Los aceites esenciales encapsulados controlan la proliferación de microorganismos, son antimicrobianas y actúan como repelente de insectos.

Ingredientes naturales como el romero, el tomillo, el limoneno, el clavo o la canela podrían utilizarse como agentes activos antimicrobianos y repelentes de insectos más sostenibles y saludables en las industrias de alimentación, calzado y plástico.

Así se desprende de los primeros resultados del proyecto Inorcap, en el que han aunado esfuerzos los institutos tecnológicos del Calzado (Inescop) y del plástico Aimplas, y Ainia Centro Tecnológico, con el apoyo del Instituto Valenciano de Competitividad empresarial (Ivace) y del Fondo Europeo de Desarrollo Regional (FEDER).

Estos principios activos naturales con propiedades antimicrobianas y/o repelentes de insectos han sido seleccionados con la finalidad de obtener microcápsulas multifuncionales de elevada resistencia mecánica y térmica, que puedan ser usadas en procesos industriales de extrusión de alimentos, plásticos y de calzado.

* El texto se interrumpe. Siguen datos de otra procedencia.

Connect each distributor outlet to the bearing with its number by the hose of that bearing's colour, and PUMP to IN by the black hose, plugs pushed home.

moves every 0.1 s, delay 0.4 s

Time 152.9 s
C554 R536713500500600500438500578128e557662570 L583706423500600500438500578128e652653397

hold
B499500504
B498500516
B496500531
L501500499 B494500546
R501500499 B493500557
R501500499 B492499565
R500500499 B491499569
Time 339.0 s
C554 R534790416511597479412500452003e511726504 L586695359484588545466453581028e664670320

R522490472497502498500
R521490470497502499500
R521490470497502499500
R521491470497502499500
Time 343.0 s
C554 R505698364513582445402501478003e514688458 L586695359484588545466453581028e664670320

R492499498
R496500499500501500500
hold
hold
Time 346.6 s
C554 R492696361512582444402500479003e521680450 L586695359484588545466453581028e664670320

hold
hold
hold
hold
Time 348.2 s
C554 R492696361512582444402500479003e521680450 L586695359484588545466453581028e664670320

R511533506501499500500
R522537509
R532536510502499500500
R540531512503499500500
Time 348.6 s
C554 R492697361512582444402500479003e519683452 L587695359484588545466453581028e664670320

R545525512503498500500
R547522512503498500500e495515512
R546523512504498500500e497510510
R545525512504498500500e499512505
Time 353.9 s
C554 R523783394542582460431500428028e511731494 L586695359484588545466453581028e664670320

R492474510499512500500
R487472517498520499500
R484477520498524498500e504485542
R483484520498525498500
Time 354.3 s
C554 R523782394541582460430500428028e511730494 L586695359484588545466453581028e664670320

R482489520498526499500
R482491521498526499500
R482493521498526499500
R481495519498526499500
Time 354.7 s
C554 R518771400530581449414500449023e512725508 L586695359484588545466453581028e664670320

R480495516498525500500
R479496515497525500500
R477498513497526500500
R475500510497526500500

Los aceites esenciales y sus componentes tienen una gran relevancia como agentes potenciales para controlar la proliferación de microorganismos, debido a sus propiedades tanto antimicrobianas, frente a hongos, levaduras y bacterias, como repelentes de insectos y por su baja toxicidad.

El proyecto Inorcap tiene como objetivo dotar a los sectores de alimentación, plástico y calzado y sus industrias relacionadas de materiales e ingredientes que mejoren la calidad de sus productos dotándoles de alto valor añadido y haciéndolos más saludables para los consumidores.

Calzado, alimentos y plásticos

En el caso del calzado, la incorporación de agentes antimicrobianos naturales permitiría la lucha contra los microorganismos causantes del mal olor  y evitarían problemas de higiene, al tiempo que contribuyen al bienestar de forma segura para el consumidor y el medioambiente.

En alimentación, la utilización de extractos naturales como el limoneno (la sustancia que da su característico olor a los cítricos), carvacrol (produce el olor del orégano), eugenol (de la nuez moscada o la canela) o timol (del tomillo), con capacidad antimicrobiana en la industria alimentaria, supone una respuesta a la demanda de los consumidores por productos más naturales.

Además, ofrece una alternativa para la prolongación de la vida útil de los alimentos sin necesidad de incorporar aditivos de conservación químicos, así como en el diseño de nuevos productos.

Para la industria del plástico, el uso de extractos naturales de plantas es una buena solución para el desarrollo de nuevos tipos de envases funcionales.

Algunos extractos de plantas como pomelo, canela, rábano y clavo, entre otros, se han incorporado con éxito a diferentes tipos de envases demostrando su acción antimicrobiana y repelente de insectos.
El proyecto Inorcap, con una duración de dos años, además de la selección de compuestos naturales para la conservación de productos, en su primera fase, ha trabajado en la identificación de los recubrimientos y las técnicas de microencapsulación más adecuadas. para que resistan las condiciones de presión y temperatura.